File: RohdeEtAl2025_MaximumLikelihoodUCETree.newick
Description: The newick-formatted treefile for the phylogenetic tree from our final maximum likelihood analysis of the UCE dataset. The methods to create the phylogeny are described in the primary publication.
File: RohdeEtAl2025_UCEAlignments.zip
Description: The raw fasta-formatted alignments of UCE sequences for all 102 specimens. These alignments were trimmed and cleaned following the methods described in the primary publication.
Code/software
Phylogenetic trees:
There are several freely available programs that can read and display newick files. We used Figtree version 1.4.4 (http://tree.bio.ed.ac.uk/software/figtree/)
Sequence data:
The sequence data are stored as .fasta files, which is a text-based format designed to represent nucleotide sequences. These files are recognized by most softwares developed to analyze nucleotide sequences.
UCE methods:
Methods generally followed those in Branstetter et al. (2021). We extracted DNA from the mid and hind legs of specimens using a Zymo Quick-DNA Miniprep Plus extraction kit and stored extracts in -80°C freezers at PIRU. Specimens were collected between 1956 and 2017, with one specimen from 1920.
We used a Tapestation 4150 automated electrophoresis system (Agilent, 5301 Stevens Creek Blvd., Santa Clara, CA 95051, USA) to measure the size of DNA fragments extracted from the specimens and Qubit 3.0 to quantify DNA concentrations. The size of fragments varied among specimens due to their variable ages, collection methods, and storage histories. We sheared the DNA fragments to target fragment sizes of 400 to 600 base pairs using a Q800R2 acoustic sonicator (Qsonica, Newtown, CT, U.S.A.). We varied shearing times from 0 seconds to 120 seconds with a 10-second on, 10-second off pulsing pattern. Samples with small fragment sizes were sheared for less time and samples with large fragment sizes were sheared for more time. Once sonicated, we purified the DNA samples using a homemade paramagnetic bead solution (Rohland and Reich 2012).
We captured and sequenced UCE loci from our sample specimens following the methods described in Branstetter et al. (2021). We prepared Illumina sequencing libraries using Kapa Hyper prep kits and custom 8 bp dual indexing adapters (Glenn et al. 2019). We amplified the libraries using 12 cycles of PCR, cleaned the amplified DNA using 1.0 to 1.2x SPRI beads to remove contaminants and fragments smaller than 200 bp, and quantified the DNA using Qubit. Samples with low measured volumes of DNA were re-amplified for 14 to 16 PCR cycles from an aliquot of the pre-PCR library.

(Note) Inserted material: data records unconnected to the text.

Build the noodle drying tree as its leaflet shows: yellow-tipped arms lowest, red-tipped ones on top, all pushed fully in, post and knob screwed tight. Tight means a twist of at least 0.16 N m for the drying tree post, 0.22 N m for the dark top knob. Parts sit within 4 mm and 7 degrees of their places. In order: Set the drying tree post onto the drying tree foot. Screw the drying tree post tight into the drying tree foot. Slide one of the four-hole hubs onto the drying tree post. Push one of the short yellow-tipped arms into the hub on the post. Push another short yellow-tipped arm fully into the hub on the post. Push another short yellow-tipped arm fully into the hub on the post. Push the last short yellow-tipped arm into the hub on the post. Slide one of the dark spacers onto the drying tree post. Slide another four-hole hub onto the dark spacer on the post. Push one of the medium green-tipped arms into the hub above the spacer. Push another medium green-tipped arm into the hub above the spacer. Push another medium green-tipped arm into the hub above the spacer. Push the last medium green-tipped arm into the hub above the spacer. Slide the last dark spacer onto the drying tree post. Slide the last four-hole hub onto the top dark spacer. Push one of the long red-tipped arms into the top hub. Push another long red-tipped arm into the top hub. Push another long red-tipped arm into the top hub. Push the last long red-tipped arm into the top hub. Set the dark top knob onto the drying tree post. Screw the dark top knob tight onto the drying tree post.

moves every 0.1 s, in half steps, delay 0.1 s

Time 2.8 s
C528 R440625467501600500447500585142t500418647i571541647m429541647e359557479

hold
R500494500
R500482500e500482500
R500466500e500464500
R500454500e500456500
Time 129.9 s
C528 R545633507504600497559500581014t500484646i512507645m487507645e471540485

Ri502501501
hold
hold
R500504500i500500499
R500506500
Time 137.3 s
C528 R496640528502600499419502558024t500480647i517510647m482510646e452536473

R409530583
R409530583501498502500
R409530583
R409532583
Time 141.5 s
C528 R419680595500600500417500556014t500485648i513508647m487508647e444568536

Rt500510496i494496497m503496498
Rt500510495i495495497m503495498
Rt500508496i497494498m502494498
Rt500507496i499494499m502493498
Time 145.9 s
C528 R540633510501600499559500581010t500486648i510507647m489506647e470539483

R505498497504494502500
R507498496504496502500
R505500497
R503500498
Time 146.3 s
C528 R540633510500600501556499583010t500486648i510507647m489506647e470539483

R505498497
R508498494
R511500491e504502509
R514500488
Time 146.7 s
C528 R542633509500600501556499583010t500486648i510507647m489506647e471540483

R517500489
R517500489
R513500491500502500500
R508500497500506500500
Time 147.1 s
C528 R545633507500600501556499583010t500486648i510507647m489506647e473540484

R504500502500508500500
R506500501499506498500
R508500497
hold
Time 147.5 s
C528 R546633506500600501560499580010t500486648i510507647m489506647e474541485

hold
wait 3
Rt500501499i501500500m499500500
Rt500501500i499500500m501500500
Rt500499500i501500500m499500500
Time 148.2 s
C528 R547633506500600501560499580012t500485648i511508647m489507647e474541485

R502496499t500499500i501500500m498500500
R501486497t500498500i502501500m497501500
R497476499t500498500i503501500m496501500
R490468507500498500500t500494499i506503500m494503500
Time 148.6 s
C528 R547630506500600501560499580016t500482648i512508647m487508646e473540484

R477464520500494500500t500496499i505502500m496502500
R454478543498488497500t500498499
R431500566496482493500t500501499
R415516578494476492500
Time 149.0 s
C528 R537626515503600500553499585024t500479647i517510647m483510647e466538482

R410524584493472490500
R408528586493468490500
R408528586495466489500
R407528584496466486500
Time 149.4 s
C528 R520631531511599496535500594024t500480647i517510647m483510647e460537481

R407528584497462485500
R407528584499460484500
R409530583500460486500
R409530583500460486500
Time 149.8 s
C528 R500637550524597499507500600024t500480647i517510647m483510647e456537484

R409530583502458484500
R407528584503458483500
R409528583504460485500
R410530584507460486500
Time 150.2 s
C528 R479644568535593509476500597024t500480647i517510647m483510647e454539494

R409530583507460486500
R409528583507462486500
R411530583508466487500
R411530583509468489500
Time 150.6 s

We enriched the samples using an existing UCE bee-ant specific baitset (bee-ant-specific Hym-v2, Branstetter et al. 2017, Grab et al. 2019) identified and optimized for use in the order Hymenoptera. The baitset was developed using seven genomes from hymenopteran species, including two species from the bee families Apidae (the family that contains all bumble bees) and Halictidae. We enriched the pooled libraries following a combination of the Arbor Biosciences v3.02 protocol (enrichment day 1) and a protocol based on Blumenstiel et al. (2010). We pooled up to ten samples per library at equimolar concentrations for enrichment. Finally, we repeated the PCR amplification, purification, and quantification steps previously described for the pooled enriched samples. Enriched pools were combined into a final sequencing pool and sent to Novogene Inc. for sequencing on an Illumina HiSeq X instrument (PE150).
COI Methods:
We extracted COI barcodes from the B. occidentalis and B. terricola UCE targeted sequences using the Phyluce program assembly_match_contigs_to_barcodes and a sequence downloaded from BOLD as a bait sequence (BBHYL247).